Simulated Author's Rebuttal

2 responses · 0 unresolved

We thank the referee for the constructive comments on the abstract. We address each point below and will revise the abstract accordingly to better support our claims with evidence from the full manuscript.

read point-by-point responses
  1. Referee: [Abstract, paragraph 2] Abstract, paragraph 2: The load-bearing claim that 'a model capable of high-fidelity generation must possess a profound understanding of these visual attributes' is asserted without any supporting analysis, correlation study, or ablation. No evidence is given that the denoising objective produces features that reliably distinguish or score aesthetics/composition/visual harmony beyond what is already required for generation. This directly underpins both the superiority claim versus VLM rewards and the utility of Step-wise GRPO and Step-wise Sampling.
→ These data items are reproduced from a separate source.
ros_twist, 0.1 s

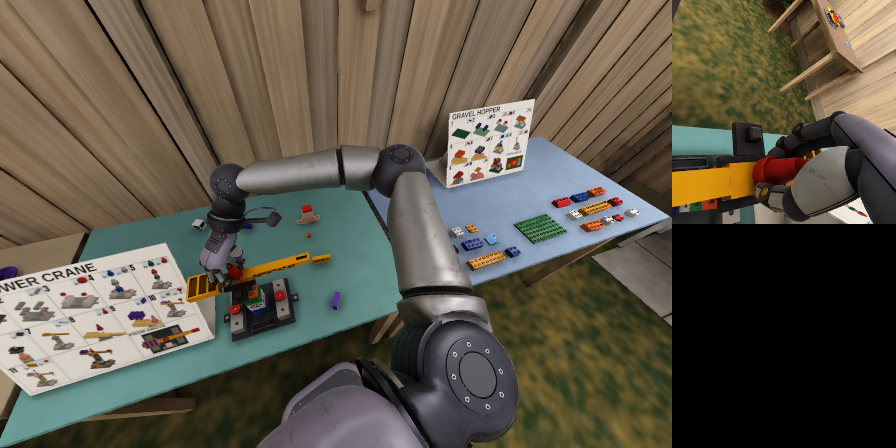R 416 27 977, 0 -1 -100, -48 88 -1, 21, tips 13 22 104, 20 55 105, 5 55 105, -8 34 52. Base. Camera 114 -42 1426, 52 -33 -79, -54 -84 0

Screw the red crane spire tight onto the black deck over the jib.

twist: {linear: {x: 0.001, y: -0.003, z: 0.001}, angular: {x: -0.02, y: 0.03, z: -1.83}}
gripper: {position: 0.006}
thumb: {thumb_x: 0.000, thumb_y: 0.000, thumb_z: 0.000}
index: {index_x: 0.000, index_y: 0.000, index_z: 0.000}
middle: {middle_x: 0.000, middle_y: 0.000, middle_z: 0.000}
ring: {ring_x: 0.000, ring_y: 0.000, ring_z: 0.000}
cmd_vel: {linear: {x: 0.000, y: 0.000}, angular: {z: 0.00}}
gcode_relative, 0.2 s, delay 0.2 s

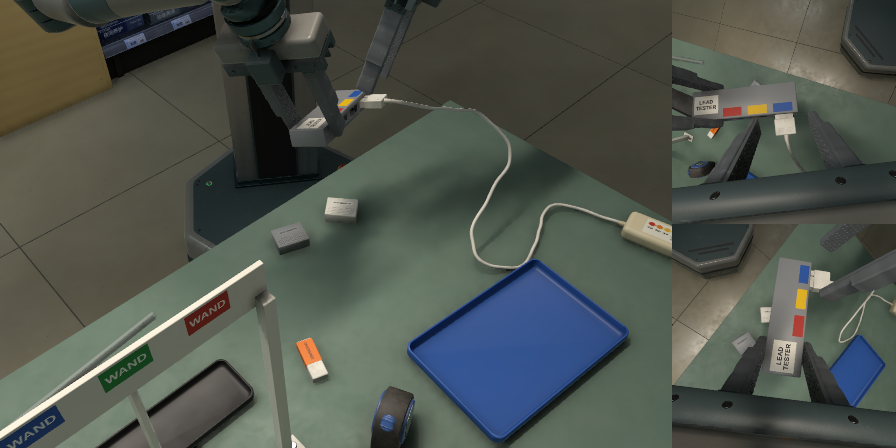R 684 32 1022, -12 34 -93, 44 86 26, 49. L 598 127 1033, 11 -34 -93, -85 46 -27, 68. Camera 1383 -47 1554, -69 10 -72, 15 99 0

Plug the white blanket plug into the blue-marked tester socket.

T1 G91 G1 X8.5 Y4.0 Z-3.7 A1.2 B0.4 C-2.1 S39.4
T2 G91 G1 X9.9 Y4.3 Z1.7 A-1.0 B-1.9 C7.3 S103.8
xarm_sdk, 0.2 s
    Authors: We agree the abstract presents the claim without immediate supporting data. The full manuscript includes ablations, correlation analyses with perceptual metrics, and human preference studies showing that diffusion features from the denoising process align with aesthetics and composition judgments beyond generation requirements alone. We will revise the abstract to include a brief reference to these results. revision: yes

  2. Referee: [Abstract] Abstract: The manuscript states that 'Extensive experiments confirm that our approach significantly enhances the final quality of generated images,' yet provides no quantitative results, baselines, ablations, or human-study details. Without these, it is impossible to assess whether the reported gains are attributable to the DRM formulation or to other factors.

    Authors: We acknowledge that the abstract summarizes the outcome without specific metrics or protocol details. The full manuscript reports quantitative gains against baselines, ablations isolating the DRM contribution, and human studies. We will revise the abstract to incorporate key quantitative results and evaluation details. revision: yes

Circularity Check

0 steps flagged

No circularity in derivation chain

full rationale

The paper presents DRM as a new paradigm grounded in an explicit argumentative insight (high-fidelity generation implies perceptual understanding), followed by two algorithmic proposals (Step-wise GRPO and Step-wise Sampling). No equations, fitted parameters, or predictions are shown to reduce by construction to inputs. No self-citations appear as load-bearing justifications for uniqueness or ansatzes. The derivation chain is self-contained and does not match any of the enumerated circularity patterns.

Axiom & Free-Parameter Ledger

0 free parameters · 1 axioms · 0 invented entities

Abstract-only review; no explicit free parameters, axioms, or invented entities are stated beyond the domain assumption that diffusion models encode perceptual qualities.

axioms (1)
  • domain assumption A model capable of high-fidelity generation must possess a profound understanding of visual attributes such as aesthetics, composition, and visual harmony.
    Invoked in abstract paragraph 2 as the justification for using the diffusion model as reward backbone.